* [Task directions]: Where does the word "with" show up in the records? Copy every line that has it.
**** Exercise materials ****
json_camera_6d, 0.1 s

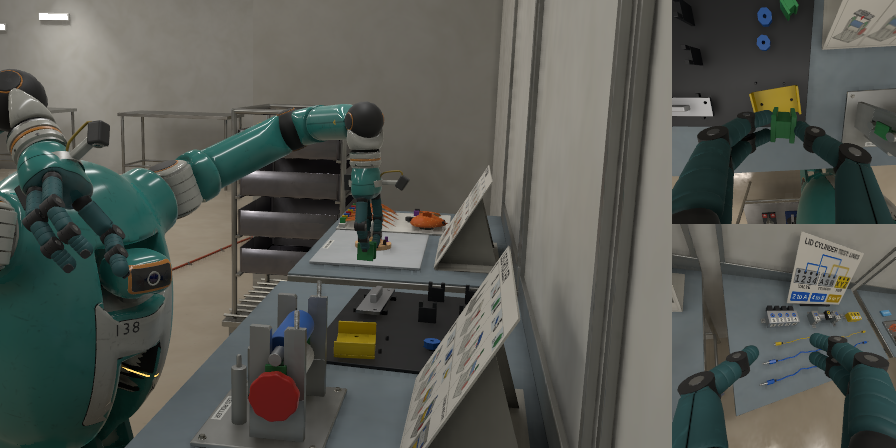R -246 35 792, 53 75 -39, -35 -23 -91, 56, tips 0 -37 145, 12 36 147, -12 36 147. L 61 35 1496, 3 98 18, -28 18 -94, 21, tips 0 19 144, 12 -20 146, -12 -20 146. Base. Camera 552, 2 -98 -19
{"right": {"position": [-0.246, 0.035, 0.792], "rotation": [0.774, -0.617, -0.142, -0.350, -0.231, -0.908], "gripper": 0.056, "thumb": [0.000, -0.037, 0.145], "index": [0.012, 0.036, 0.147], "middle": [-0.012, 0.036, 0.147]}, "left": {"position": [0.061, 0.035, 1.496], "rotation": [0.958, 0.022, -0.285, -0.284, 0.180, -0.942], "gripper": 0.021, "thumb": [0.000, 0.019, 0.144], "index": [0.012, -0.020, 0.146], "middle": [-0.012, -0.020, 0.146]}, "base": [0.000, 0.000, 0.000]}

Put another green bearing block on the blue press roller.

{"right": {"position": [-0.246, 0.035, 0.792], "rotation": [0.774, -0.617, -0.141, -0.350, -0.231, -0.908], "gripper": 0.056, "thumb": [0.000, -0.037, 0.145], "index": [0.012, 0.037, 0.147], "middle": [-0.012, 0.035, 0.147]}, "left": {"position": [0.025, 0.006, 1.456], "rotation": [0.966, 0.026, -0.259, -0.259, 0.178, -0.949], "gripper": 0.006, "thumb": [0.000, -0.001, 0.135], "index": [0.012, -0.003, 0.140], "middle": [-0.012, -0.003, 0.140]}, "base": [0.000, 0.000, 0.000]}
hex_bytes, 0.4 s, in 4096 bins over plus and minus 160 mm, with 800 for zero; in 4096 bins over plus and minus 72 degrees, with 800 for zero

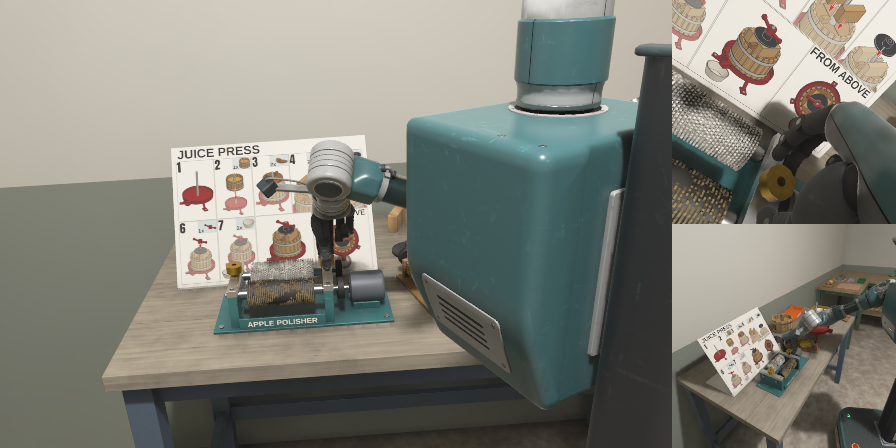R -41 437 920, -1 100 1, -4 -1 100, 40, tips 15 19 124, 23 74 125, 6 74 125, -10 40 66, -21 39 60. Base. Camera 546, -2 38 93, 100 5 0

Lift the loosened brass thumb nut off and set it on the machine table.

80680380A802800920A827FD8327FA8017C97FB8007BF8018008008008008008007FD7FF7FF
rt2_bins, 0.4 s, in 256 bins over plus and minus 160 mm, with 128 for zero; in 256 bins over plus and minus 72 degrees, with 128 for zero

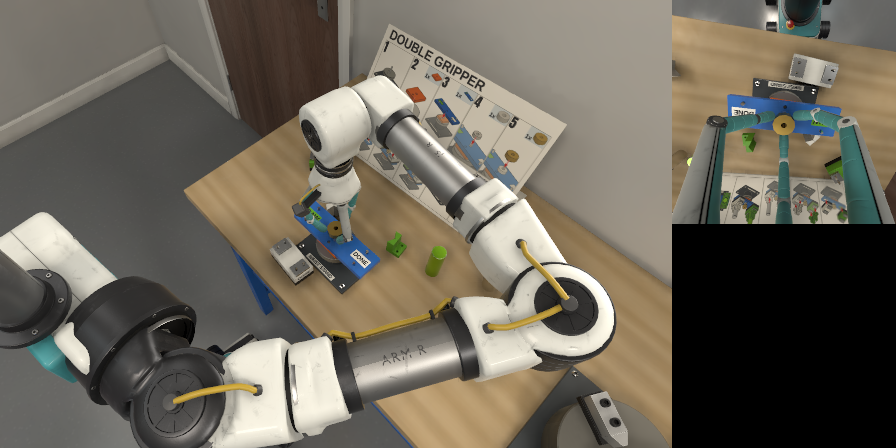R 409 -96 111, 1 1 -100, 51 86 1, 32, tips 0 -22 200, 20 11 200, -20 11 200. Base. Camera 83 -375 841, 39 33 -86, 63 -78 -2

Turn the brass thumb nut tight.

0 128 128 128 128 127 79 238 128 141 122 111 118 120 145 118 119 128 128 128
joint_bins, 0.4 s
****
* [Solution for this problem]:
hex_bytes, 0.4 s, in 4096 bins over plus and minus 160 mm, with 800 for zero; in 4096 bins over plus and minus 72 degrees, with 800 for zero
rt2_bins, 0.4 s, in 256 bins over plus and minus 160 mm, with 128 for zero; in 256 bins over plus and minus 72 degrees, with 128 for zero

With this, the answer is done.